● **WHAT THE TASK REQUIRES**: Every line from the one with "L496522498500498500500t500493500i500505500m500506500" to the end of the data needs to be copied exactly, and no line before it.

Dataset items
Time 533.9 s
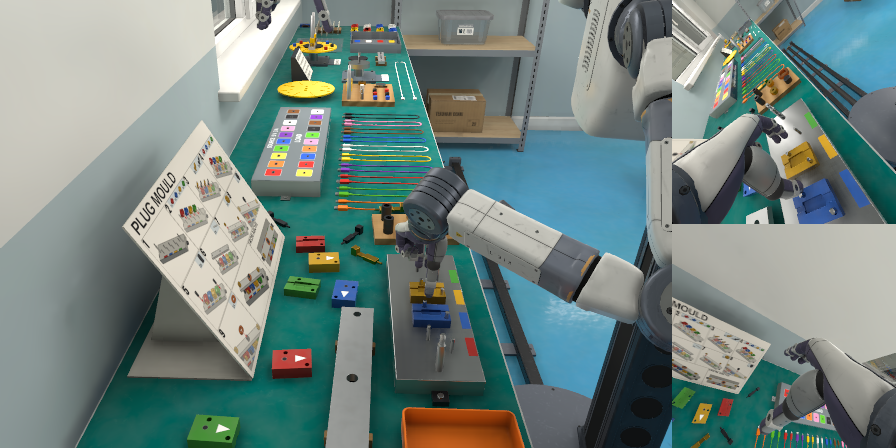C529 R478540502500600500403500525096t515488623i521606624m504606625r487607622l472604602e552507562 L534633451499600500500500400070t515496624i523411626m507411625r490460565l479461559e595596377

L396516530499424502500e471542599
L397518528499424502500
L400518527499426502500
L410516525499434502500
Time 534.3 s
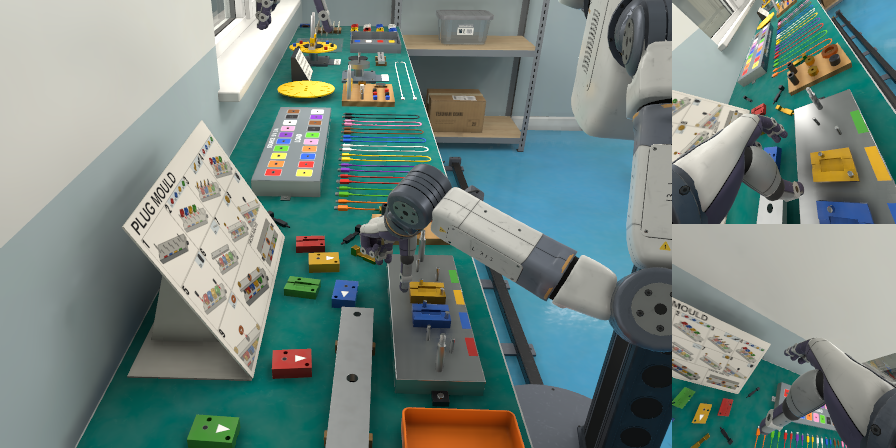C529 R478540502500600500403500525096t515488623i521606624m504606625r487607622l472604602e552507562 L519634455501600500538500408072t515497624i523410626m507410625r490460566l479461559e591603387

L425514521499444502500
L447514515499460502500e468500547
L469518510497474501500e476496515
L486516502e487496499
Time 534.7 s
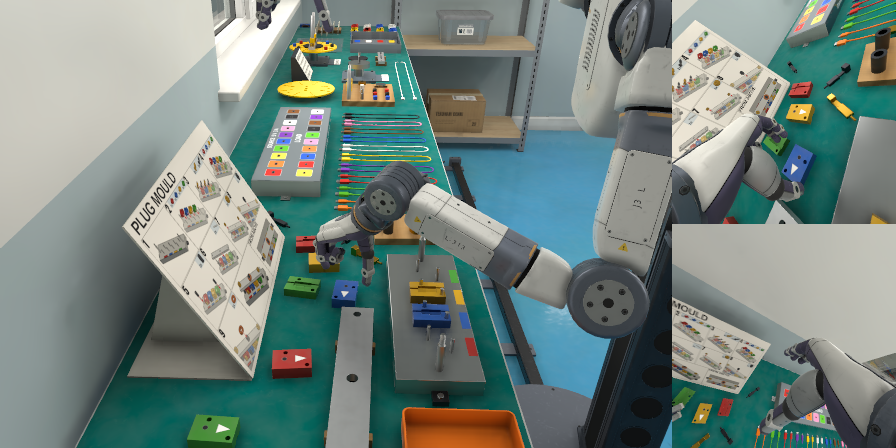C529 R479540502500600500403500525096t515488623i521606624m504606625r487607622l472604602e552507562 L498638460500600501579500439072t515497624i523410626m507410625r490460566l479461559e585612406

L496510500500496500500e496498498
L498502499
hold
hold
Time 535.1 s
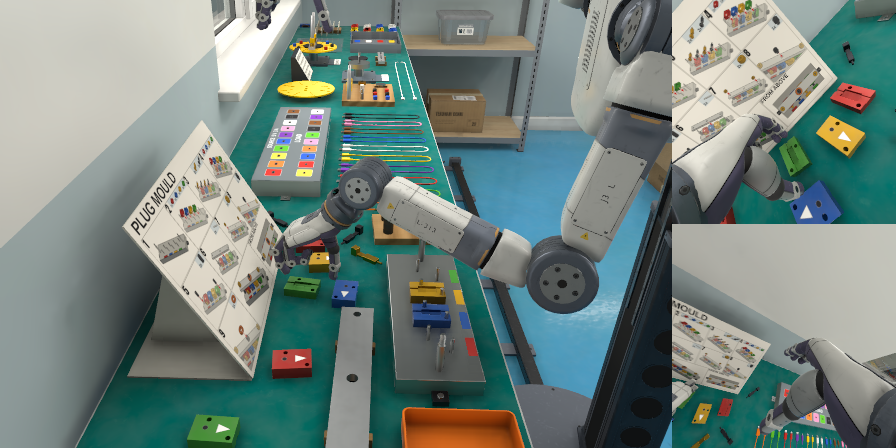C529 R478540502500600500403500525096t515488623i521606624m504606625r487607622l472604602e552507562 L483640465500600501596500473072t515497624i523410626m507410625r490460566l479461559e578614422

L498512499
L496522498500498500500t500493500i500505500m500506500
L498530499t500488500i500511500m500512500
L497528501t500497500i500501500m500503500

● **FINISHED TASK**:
L496522498500498500500t500493500i500505500m500506500
L498530499t500488500i500511500m500512500
L497528501t500497500i500501500m500503500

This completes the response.